A Taiwanese serow that Taiwan gave to a Chinese forest park last year had a healthy female kid on Tuesday last week, the Taipei Zoo said.
This was the second time that the female serow, named Le Yangyang (樂羊羊), has given birth since Taiwan gave her and a male serow to Liugongdao National Forest Park in China’s Shandong Province in April last year. The gift of the bovids, also known as Formosan serows, followed China giving Taiwan a pair of pandas in 2009.
Le Yangyang delivered a male kid in January, but it died five days after birth.

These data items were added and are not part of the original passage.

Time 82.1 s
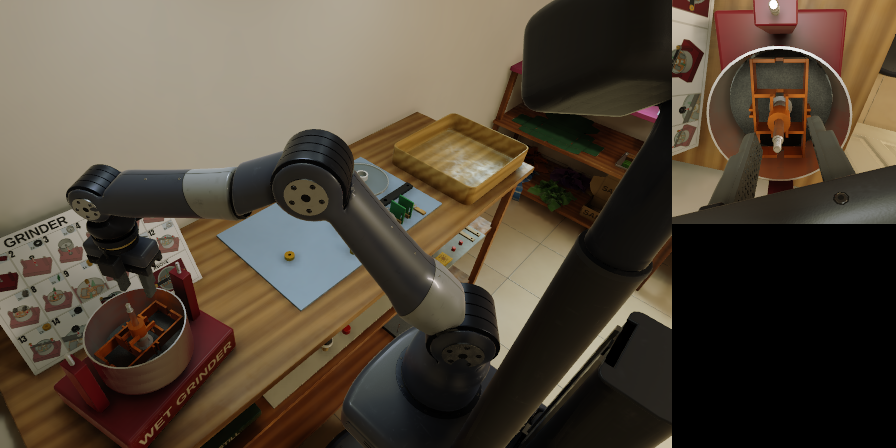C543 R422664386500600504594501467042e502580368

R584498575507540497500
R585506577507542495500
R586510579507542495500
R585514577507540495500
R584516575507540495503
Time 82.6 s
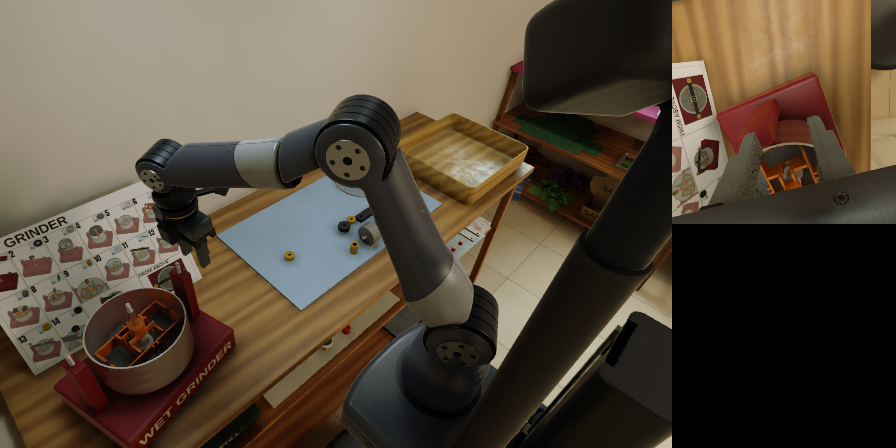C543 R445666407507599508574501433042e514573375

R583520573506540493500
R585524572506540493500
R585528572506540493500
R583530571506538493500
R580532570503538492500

Photo: Chiu Shao-wen, Taipei Times
This time, the newborn female serow successfully stood up on her own two hours after being born and was breastfed for the first time two hours after that, a statement issued by the Taipei Zoo said.
Yu Chen-fang (余珍芳), director of the Taipei Zoo’s veterinary division, flew to Shandong last week to help Chinese vets take care of the newborn animal, named Meimei (美美).
The baby serow weighed 2.12kg and measured 28cm tall and 53cm long at birth, according to the statement.
Taiwanese serows, sometimes described as goat-antelopes and a species endemic to Taiwan, are listed as an endangered species. A female serow’s pregnancy usually lasts between five and six months.
A pair of Formosan sika deer were also shipped to Shandong with the serows last year and have given birth to two fawns, one male and one female.